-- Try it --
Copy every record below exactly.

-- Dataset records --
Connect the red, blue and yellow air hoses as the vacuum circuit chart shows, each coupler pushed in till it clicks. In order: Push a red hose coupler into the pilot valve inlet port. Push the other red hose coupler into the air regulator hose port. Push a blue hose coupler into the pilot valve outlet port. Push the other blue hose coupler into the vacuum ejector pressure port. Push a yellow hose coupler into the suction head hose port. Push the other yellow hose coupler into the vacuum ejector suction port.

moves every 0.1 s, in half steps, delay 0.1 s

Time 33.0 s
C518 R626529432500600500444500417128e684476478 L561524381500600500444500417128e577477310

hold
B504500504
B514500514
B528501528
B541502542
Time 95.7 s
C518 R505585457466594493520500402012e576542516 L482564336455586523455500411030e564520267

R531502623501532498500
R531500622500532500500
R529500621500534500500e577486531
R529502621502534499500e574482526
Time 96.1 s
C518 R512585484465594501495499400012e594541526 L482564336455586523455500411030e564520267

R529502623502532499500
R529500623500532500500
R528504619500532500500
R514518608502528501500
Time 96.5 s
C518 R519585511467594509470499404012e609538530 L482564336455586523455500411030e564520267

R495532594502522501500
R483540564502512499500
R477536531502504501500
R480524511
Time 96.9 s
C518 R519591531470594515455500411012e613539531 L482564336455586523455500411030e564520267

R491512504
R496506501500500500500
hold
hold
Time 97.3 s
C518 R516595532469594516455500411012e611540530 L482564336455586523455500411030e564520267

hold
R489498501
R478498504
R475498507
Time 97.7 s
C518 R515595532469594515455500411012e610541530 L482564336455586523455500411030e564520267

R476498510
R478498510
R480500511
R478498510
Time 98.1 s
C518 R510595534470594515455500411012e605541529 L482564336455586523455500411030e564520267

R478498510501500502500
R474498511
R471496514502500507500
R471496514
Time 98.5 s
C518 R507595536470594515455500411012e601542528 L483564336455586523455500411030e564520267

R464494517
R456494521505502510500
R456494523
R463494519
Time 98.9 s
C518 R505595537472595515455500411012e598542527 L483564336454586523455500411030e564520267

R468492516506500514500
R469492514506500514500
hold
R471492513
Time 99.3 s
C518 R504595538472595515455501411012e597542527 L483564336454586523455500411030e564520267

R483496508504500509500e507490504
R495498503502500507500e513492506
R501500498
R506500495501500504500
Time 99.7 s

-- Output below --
Connect the red, blue and yellow air hoses as the vacuum circuit chart shows, each coupler pushed in till it clicks. In order: Push a red hose coupler into the pilot valve inlet port. Push the other red hose coupler into the air regulator hose port. Push a blue hose coupler into the pilot valve outlet port. Push the other blue hose coupler into the vacuum ejector pressure port. Push a yellow hose coupler into the suction head hose port. Push the other yellow hose coupler into the vacuum ejector suction port.

moves every 0.1 s, in half steps, delay 0.1 s

Time 33.0 s
C518 R626529432500600500444500417128e684476478 L561524381500600500444500417128e577477310

hold
B504500504
B514500514
B528501528
B541502542
Time 95.7 s
C518 R505585457466594493520500402012e576542516 L482564336455586523455500411030e564520267

R531502623501532498500
R531500622500532500500
R529500621500534500500e577486531
R529502621502534499500e574482526
Time 96.1 s
C518 R512585484465594501495499400012e594541526 L482564336455586523455500411030e564520267

R529502623502532499500
R529500623500532500500
R528504619500532500500
R514518608502528501500
Time 96.5 s
C518 R519585511467594509470499404012e609538530 L482564336455586523455500411030e564520267

R495532594502522501500
R483540564502512499500
R477536531502504501500
R480524511
Time 96.9 s
C518 R519591531470594515455500411012e613539531 L482564336455586523455500411030e564520267

R491512504
R496506501500500500500
hold
hold
Time 97.3 s
C518 R516595532469594516455500411012e611540530 L482564336455586523455500411030e564520267

hold
R489498501
R478498504
R475498507
Time 97.7 s
C518 R515595532469594515455500411012e610541530 L482564336455586523455500411030e564520267

R476498510
R478498510
R480500511
R478498510
Time 98.1 s
C518 R510595534470594515455500411012e605541529 L482564336455586523455500411030e564520267

R478498510501500502500
R474498511
R471496514502500507500
R471496514
Time 98.5 s
C518 R507595536470594515455500411012e601542528 L483564336455586523455500411030e564520267

R464494517
R456494521505502510500
R456494523
R463494519
Time 98.9 s
C518 R505595537472595515455500411012e598542527 L483564336454586523455500411030e564520267

R468492516506500514500
R469492514506500514500
hold
R471492513
Time 99.3 s
C518 R504595538472595515455501411012e597542527 L483564336454586523455500411030e564520267

R483496508504500509500e507490504
R495498503502500507500e513492506
R501500498
R506500495501500504500
Time 99.7 s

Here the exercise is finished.